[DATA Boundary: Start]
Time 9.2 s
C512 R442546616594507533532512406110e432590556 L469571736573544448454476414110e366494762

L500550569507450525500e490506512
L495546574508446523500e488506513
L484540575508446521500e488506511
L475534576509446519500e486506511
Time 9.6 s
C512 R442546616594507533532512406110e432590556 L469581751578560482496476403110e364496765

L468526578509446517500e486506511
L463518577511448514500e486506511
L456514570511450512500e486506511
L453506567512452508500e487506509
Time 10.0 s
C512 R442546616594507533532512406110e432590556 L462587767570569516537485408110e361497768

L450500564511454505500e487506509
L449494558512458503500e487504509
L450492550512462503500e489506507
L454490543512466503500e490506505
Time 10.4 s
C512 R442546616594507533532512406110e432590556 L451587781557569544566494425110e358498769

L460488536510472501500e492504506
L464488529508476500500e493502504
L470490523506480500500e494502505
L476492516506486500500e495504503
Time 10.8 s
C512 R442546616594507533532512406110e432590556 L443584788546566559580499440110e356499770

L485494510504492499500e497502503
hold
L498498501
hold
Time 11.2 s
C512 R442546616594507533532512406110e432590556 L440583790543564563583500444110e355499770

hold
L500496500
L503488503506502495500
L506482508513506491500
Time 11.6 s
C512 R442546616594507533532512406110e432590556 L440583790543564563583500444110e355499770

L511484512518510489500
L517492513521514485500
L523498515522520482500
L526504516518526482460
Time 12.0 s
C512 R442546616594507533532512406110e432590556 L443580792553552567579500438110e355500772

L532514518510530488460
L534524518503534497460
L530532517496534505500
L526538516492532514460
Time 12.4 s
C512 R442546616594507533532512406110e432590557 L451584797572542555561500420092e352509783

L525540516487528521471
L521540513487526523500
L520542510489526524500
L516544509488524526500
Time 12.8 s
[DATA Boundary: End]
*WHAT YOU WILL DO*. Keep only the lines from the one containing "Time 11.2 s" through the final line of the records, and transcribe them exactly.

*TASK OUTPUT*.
Time 11.2 s
C512 R442546616594507533532512406110e432590556 L440583790543564563583500444110e355499770

hold
L500496500
L503488503506502495500
L506482508513506491500
Time 11.6 s
C512 R442546616594507533532512406110e432590556 L440583790543564563583500444110e355499770

L511484512518510489500
L517492513521514485500
L523498515522520482500
L526504516518526482460
Time 12.0 s
C512 R442546616594507533532512406110e432590556 L443580792553552567579500438110e355500772

L532514518510530488460
L534524518503534497460
L530532517496534505500
L526538516492532514460
Time 12.4 s
C512 R442546616594507533532512406110e432590557 L451584797572542555561500420092e352509783

L525540516487528521471
L521540513487526523500
L520542510489526524500
L516544509488524526500
Time 12.8 s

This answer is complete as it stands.